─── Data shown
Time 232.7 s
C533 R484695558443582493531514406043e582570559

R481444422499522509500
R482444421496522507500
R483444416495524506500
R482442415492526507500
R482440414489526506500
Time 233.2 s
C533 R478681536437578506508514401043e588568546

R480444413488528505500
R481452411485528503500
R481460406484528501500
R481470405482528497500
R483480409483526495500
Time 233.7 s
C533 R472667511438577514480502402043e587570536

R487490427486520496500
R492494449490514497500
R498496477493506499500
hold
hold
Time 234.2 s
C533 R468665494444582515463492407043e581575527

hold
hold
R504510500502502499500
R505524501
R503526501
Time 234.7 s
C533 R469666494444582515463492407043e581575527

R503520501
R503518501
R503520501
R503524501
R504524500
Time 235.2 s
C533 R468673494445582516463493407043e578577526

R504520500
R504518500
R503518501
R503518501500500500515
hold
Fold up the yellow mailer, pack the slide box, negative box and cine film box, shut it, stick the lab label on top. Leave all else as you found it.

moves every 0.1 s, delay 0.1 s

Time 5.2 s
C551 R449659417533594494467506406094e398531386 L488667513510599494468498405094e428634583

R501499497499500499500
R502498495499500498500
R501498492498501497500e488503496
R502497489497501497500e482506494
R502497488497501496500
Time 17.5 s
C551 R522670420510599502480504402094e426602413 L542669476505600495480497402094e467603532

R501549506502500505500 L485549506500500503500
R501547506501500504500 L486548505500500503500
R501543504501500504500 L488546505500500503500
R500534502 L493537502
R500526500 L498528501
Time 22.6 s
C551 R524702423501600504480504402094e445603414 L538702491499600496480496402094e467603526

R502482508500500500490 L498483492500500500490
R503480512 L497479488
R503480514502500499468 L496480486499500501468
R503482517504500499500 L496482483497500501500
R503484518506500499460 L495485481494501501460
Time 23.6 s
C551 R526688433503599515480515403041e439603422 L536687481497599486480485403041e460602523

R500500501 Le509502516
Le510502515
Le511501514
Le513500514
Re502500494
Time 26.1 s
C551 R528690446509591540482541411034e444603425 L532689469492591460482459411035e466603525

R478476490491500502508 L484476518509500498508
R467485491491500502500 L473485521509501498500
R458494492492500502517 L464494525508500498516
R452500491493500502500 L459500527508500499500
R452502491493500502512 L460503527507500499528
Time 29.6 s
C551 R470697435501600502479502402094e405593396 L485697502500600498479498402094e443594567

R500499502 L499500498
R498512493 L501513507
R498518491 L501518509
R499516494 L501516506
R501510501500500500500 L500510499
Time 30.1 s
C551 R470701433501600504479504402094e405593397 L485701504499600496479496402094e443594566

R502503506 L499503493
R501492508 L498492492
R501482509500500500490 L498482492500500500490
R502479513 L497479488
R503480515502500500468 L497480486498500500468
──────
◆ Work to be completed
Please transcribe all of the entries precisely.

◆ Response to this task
Time 232.7 s
C533 R484695558443582493531514406043e582570559

R481444422499522509500
R482444421496522507500
R483444416495524506500
R482442415492526507500
R482440414489526506500
Time 233.2 s
C533 R478681536437578506508514401043e588568546

R480444413488528505500
R481452411485528503500
R481460406484528501500
R481470405482528497500
R483480409483526495500
Time 233.7 s
C533 R472667511438577514480502402043e587570536

R487490427486520496500
R492494449490514497500
R498496477493506499500
hold
hold
Time 234.2 s
C533 R468665494444582515463492407043e581575527

hold
hold
R504510500502502499500
R505524501
R503526501
Time 234.7 s
C533 R469666494444582515463492407043e581575527

R503520501
R503518501
R503520501
R503524501
R504524500
Time 235.2 s
C533 R468673494445582516463493407043e578577526

R504520500
R504518500
R503518501
R503518501500500500515
hold
Fold up the yellow mailer, pack the slide box, negative box and cine film box, shut it, stick the lab label on top. Leave all else as you found it.

moves every 0.1 s, delay 0.1 s

Time 5.2 s
C551 R449659417533594494467506406094e398531386 L488667513510599494468498405094e428634583

R501499497499500499500
R502498495499500498500
R501498492498501497500e488503496
R502497489497501497500e482506494
R502497488497501496500
Time 17.5 s
C551 R522670420510599502480504402094e426602413 L542669476505600495480497402094e467603532

R501549506502500505500 L485549506500500503500
R501547506501500504500 L486548505500500503500
R501543504501500504500 L488546505500500503500
R500534502 L493537502
R500526500 L498528501
Time 22.6 s
C551 R524702423501600504480504402094e445603414 L538702491499600496480496402094e467603526

R502482508500500500490 L498483492500500500490
R503480512 L497479488
R503480514502500499468 L496480486499500501468
R503482517504500499500 L496482483497500501500
R503484518506500499460 L495485481494501501460
Time 23.6 s
C551 R526688433503599515480515403041e439603422 L536687481497599486480485403041e460602523

R500500501 Le509502516
Le510502515
Le511501514
Le513500514
Re502500494
Time 26.1 s
C551 R528690446509591540482541411034e444603425 L532689469492591460482459411035e466603525

R478476490491500502508 L484476518509500498508
R467485491491500502500 L473485521509501498500
R458494492492500502517 L464494525508500498516
R452500491493500502500 L459500527508500499500
R452502491493500502512 L460503527507500499528
Time 29.6 s
C551 R470697435501600502479502402094e405593396 L485697502500600498479498402094e443594567

R500499502 L499500498
R498512493 L501513507
R498518491 L501518509
R499516494 L501516506
R501510501500500500500 L500510499
Time 30.1 s
C551 R470701433501600504479504402094e405593397 L485701504499600496479496402094e443594566

R502503506 L499503493
R501492508 L498492492
R501482509500500500490 L498482492500500500490
R502479513 L497479488
R503480515502500500468 L497480486498500500468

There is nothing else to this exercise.